Expressing concern over pollution of Chandrabhaga river which flows through the temple town of Pandharpur, the Bombay High Court today asked representatives of the Warkari sect which law allows rituals on the riverbank.
Lakhs of Waar-karis, devotees of Lord Vitthal, make annual pilgrimage on foot to the deity’s temple at Pandharpur in Solapur district of Maharashtra every year.
To curb pollution of the river, the High Court has banned the entry into the water to perform rituals.
Warkaris want revocation of the ban, saying that taking holy dip in the Chandrabhaga is a 700-year-old tradition.
A division bench, headed by Justice Abhay Oka, today granted the lawyers representing the Warkari sect three weeks to show how rituals can be performed on the riverbank without polluting the water. It also sought to know how performance of rituals on the riverbank can be justified under the law.

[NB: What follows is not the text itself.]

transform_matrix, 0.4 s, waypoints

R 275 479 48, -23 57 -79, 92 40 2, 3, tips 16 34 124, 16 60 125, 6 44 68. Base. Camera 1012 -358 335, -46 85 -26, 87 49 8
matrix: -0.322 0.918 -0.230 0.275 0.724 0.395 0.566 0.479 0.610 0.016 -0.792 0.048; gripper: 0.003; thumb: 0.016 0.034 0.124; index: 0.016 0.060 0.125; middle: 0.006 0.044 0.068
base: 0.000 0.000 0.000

“We are not against the rituals but are concerned about the pollution,” said the judges.
The court asked Warkaris to come up with suggestions by March 18 about how the pollution can be avoided. The judges noted that lakhs of people visit Pandharpur every year, putting a heavy strain on the local authorities. The Warkaris pointed out that despite court’s direction, amenities such as toilets were still inadequate in the town.
The HC asked the authorities to look into the issue.
The court is hearing a public interest litigation filed by Campaign Against Manual Scavenging in Maharashtra.
The PIL seeks steps to maintain cleanliness in the temple town. It also wants eradication of manual scavenging in the state, especially in Solapur district, with implementation of Employment of Manual Scavengers and Construction of Dry Latrines (Prohibition) Act, 1993.